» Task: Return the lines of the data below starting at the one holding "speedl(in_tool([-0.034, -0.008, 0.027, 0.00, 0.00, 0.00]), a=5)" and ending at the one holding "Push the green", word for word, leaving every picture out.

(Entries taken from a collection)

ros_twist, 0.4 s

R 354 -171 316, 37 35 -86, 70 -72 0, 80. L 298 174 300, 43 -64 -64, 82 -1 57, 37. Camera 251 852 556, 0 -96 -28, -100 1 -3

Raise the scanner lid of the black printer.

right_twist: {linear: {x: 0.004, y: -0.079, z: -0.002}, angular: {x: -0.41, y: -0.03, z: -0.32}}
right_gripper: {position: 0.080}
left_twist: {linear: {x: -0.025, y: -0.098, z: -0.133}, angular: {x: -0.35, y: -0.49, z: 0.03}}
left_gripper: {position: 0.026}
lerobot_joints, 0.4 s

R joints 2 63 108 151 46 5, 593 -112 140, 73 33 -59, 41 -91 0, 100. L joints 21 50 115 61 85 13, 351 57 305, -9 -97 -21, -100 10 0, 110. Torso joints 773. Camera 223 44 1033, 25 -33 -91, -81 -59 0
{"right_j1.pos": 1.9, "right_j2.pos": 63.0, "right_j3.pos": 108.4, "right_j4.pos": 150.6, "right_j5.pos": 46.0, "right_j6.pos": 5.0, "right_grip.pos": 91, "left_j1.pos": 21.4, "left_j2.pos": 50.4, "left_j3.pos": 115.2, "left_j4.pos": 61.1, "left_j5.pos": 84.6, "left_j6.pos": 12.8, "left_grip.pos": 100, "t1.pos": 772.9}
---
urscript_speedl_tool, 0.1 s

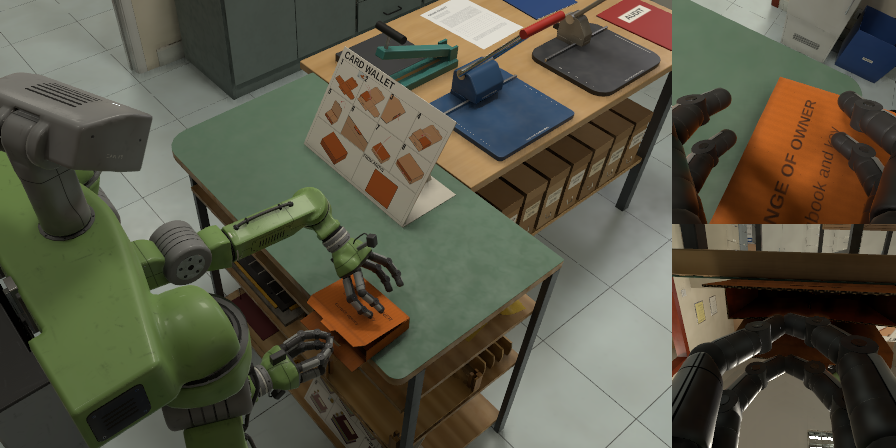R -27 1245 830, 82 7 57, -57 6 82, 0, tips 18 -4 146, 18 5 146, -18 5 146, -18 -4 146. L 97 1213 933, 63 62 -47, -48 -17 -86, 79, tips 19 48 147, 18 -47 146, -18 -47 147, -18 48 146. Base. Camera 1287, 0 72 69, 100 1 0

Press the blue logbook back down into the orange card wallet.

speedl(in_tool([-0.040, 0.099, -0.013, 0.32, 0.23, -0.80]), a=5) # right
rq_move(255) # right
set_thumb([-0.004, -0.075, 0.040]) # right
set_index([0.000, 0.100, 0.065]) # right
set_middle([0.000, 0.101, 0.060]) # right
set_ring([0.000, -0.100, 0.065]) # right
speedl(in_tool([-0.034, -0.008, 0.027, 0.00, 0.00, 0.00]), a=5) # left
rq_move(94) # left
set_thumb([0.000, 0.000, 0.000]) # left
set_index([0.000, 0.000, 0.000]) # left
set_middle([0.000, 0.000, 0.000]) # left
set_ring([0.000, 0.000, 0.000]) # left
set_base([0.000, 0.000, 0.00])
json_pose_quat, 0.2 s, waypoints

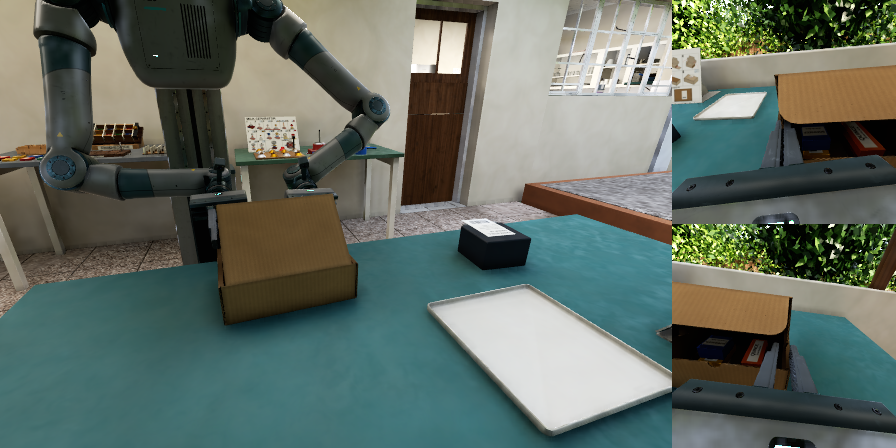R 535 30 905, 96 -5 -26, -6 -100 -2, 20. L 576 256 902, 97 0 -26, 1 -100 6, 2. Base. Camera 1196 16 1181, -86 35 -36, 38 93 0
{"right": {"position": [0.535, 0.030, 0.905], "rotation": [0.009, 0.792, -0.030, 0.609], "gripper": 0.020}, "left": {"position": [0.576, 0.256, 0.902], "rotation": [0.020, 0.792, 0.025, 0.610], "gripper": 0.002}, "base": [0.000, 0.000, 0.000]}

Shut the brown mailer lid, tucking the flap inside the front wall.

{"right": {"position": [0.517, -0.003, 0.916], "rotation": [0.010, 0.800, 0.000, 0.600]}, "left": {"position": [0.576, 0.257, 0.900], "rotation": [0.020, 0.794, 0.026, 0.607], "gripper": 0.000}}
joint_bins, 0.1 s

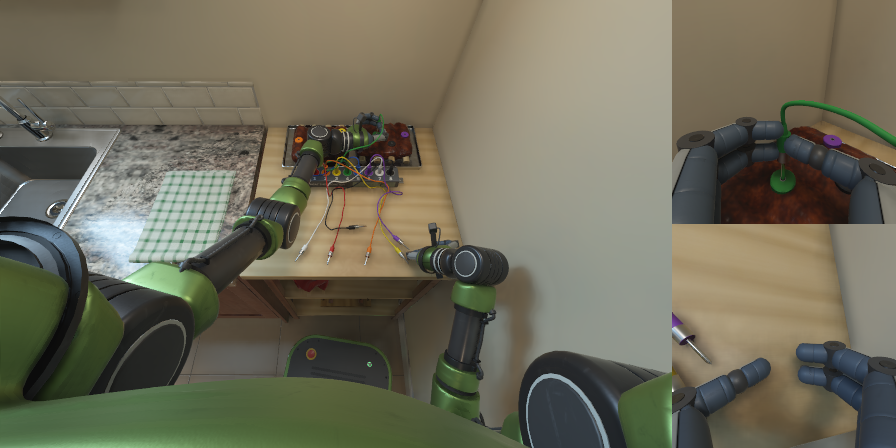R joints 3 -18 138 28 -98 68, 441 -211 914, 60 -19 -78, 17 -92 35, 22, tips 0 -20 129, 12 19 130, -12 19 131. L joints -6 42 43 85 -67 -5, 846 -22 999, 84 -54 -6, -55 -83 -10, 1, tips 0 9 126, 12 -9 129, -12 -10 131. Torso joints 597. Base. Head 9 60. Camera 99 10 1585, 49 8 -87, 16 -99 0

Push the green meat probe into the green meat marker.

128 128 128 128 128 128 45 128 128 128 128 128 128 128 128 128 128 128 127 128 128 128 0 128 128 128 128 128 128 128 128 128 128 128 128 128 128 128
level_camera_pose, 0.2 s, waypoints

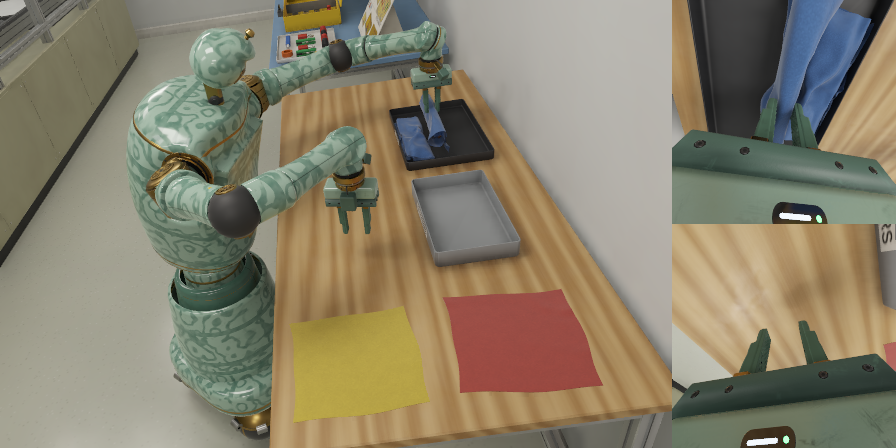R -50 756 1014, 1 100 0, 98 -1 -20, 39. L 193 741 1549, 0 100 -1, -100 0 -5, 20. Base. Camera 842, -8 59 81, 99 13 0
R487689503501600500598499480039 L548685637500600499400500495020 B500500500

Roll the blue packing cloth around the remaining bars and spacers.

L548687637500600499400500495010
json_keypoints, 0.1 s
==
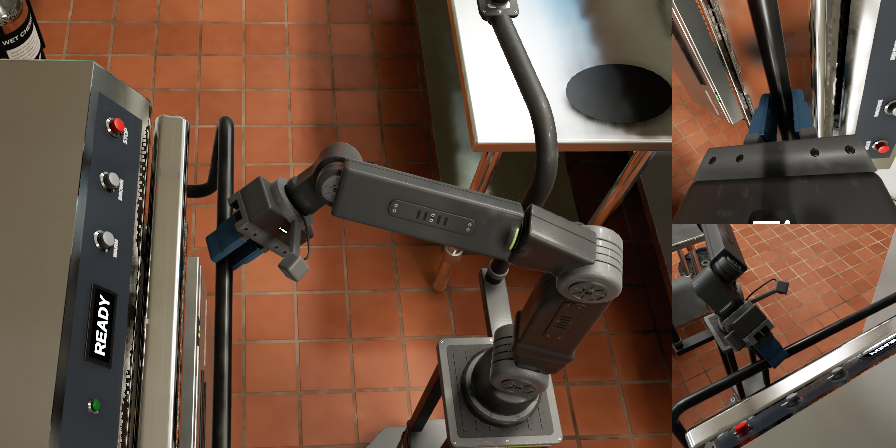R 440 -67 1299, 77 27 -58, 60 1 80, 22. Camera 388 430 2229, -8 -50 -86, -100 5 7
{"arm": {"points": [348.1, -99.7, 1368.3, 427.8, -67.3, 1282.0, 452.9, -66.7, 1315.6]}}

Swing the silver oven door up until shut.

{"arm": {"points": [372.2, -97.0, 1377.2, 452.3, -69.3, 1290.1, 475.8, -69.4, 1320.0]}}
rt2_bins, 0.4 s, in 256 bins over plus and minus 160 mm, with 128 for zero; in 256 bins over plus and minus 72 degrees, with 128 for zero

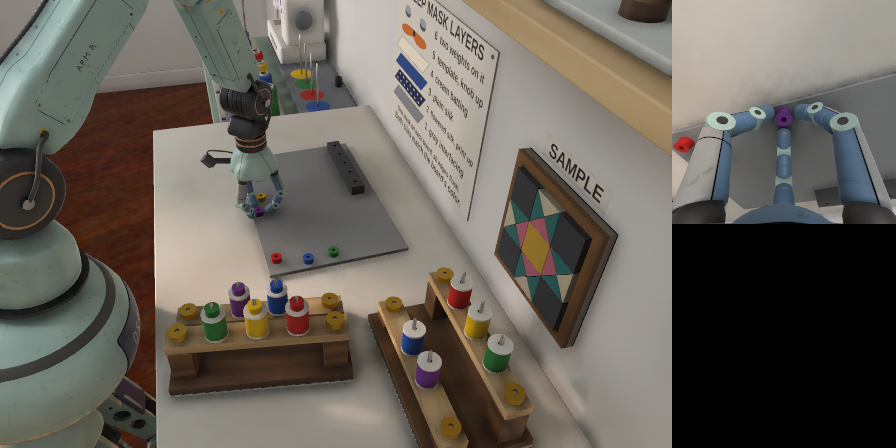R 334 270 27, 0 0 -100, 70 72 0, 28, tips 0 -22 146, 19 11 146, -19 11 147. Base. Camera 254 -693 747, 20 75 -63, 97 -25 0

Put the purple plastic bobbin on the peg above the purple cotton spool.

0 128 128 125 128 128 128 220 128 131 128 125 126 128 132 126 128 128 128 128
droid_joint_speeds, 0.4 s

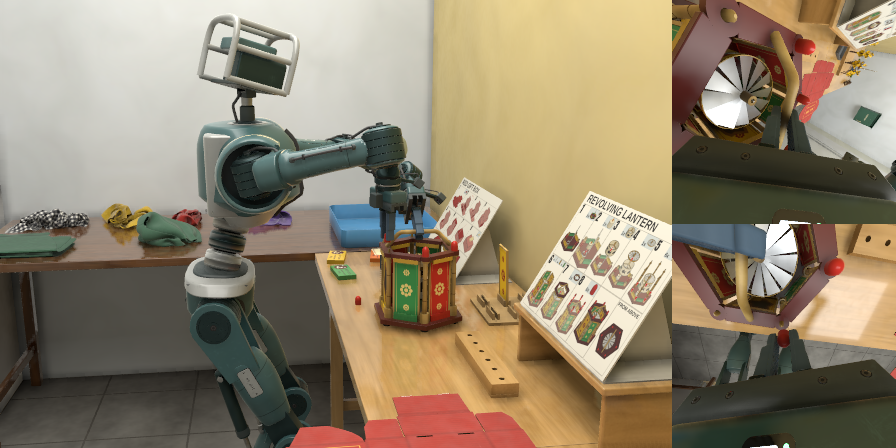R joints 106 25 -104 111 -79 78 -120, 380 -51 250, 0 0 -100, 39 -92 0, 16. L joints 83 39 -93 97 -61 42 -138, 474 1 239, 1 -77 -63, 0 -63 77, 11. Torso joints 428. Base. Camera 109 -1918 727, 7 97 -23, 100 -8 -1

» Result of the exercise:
speedl(in_tool([-0.034, -0.008, 0.027, 0.00, 0.00, 0.00]), a=5) # left
rq_move(94) # left
set_thumb([0.000, 0.000, 0.000]) # left
set_index([0.000, 0.000, 0.000]) # left
set_middle([0.000, 0.000, 0.000]) # left
set_ring([0.000, 0.000, 0.000]) # left
set_base([0.000, 0.000, 0.00])
json_pose_quat, 0.2 s, waypoints

R 535 30 905, 96 -5 -26, -6 -100 -2, 20. L 576 256 902, 97 0 -26, 1 -100 6, 2. Base. Camera 1196 16 1181, -86 35 -36, 38 93 0
{"right": {"position": [0.535, 0.030, 0.905], "rotation": [0.009, 0.792, -0.030, 0.609], "gripper": 0.020}, "left": {"position": [0.576, 0.256, 0.902], "rotation": [0.020, 0.792, 0.025, 0.610], "gripper": 0.002}, "base": [0.000, 0.000, 0.000]}

Shut the brown mailer lid, tucking the flap inside the front wall.

{"right": {"position": [0.517, -0.003, 0.916], "rotation": [0.010, 0.800, 0.000, 0.600]}, "left": {"position": [0.576, 0.257, 0.900], "rotation": [0.020, 0.794, 0.026, 0.607], "gripper": 0.000}}
joint_bins, 0.1 s

R joints 3 -18 138 28 -98 68, 441 -211 914, 60 -19 -78, 17 -92 35, 22, tips 0 -20 129, 12 19 130, -12 19 131. L joints -6 42 43 85 -67 -5, 846 -22 999, 84 -54 -6, -55 -83 -10, 1, tips 0 9 126, 12 -9 129, -12 -10 131. Torso joints 597. Base. Head 9 60. Camera 99 10 1585, 49 8 -87, 16 -99 0

Push the green meat probe into the green meat marker.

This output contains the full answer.